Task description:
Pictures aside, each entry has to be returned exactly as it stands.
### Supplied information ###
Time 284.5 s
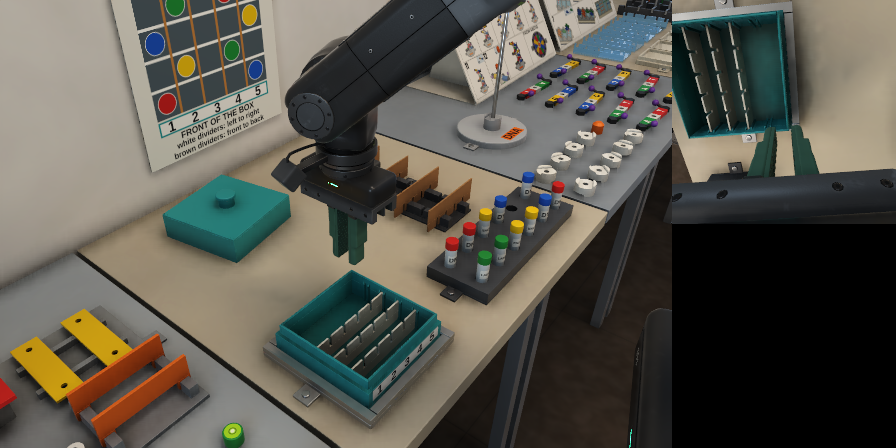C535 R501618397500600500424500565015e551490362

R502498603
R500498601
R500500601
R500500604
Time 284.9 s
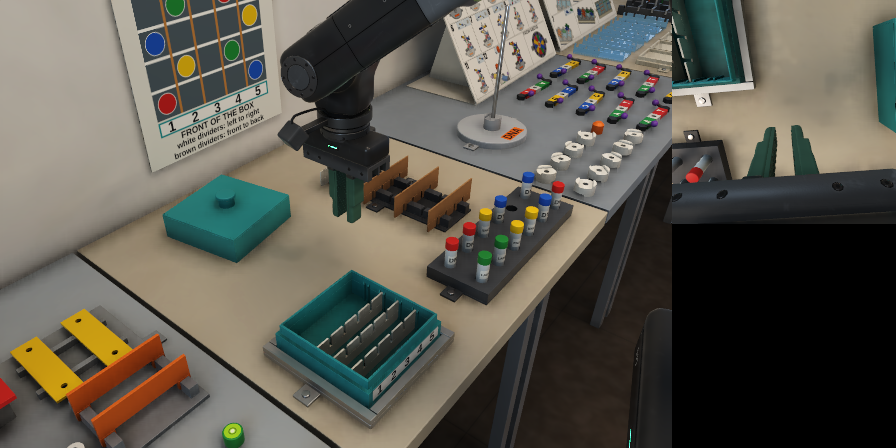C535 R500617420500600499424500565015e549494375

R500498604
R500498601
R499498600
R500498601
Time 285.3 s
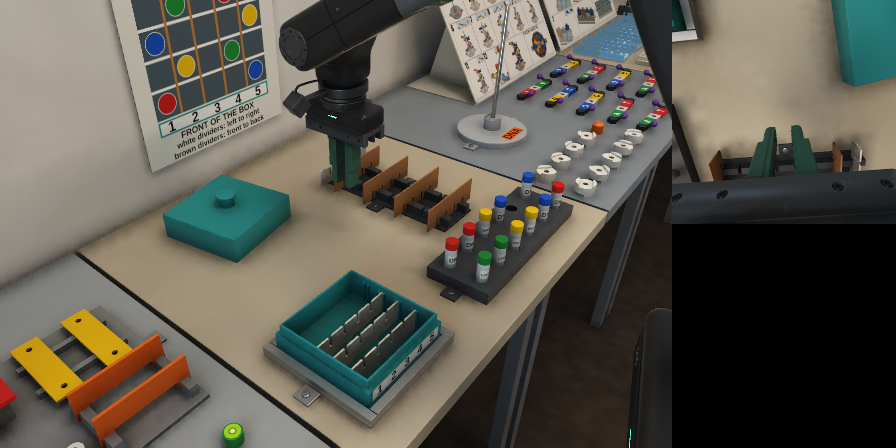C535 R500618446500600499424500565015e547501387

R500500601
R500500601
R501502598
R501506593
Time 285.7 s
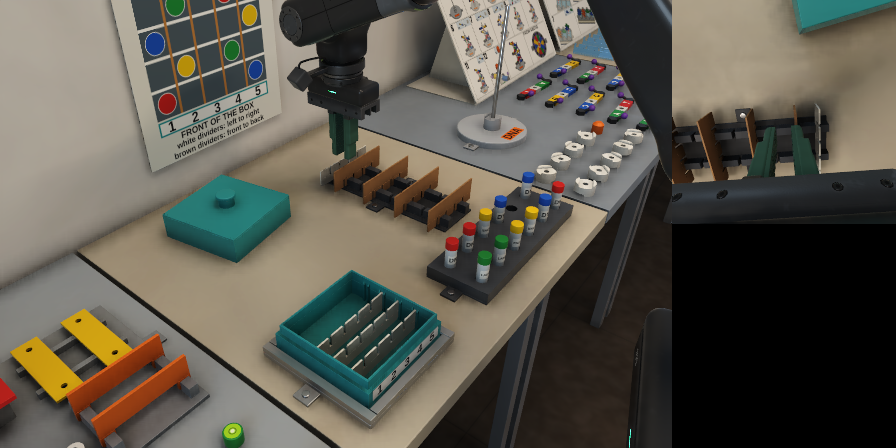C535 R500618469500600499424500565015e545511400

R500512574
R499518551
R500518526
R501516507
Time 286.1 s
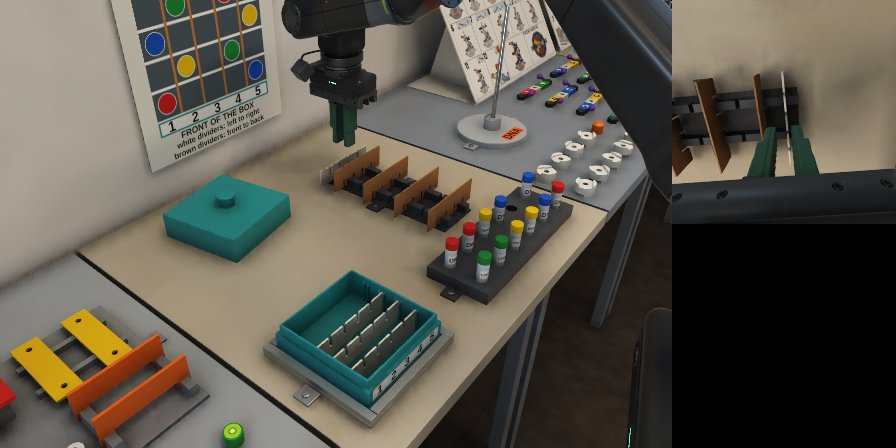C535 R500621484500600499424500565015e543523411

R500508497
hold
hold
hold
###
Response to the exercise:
Time 284.5 s
C535 R501618397500600500424500565015e551490362

R502498603
R500498601
R500500601
R500500604
Time 284.9 s
C535 R500617420500600499424500565015e549494375

R500498604
R500498601
R499498600
R500498601
Time 285.3 s
C535 R500618446500600499424500565015e547501387

R500500601
R500500601
R501502598
R501506593
Time 285.7 s
C535 R500618469500600499424500565015e545511400

R500512574
R499518551
R500518526
R501516507
Time 286.1 s
C535 R500621484500600499424500565015e543523411

R500508497
hold
hold
hold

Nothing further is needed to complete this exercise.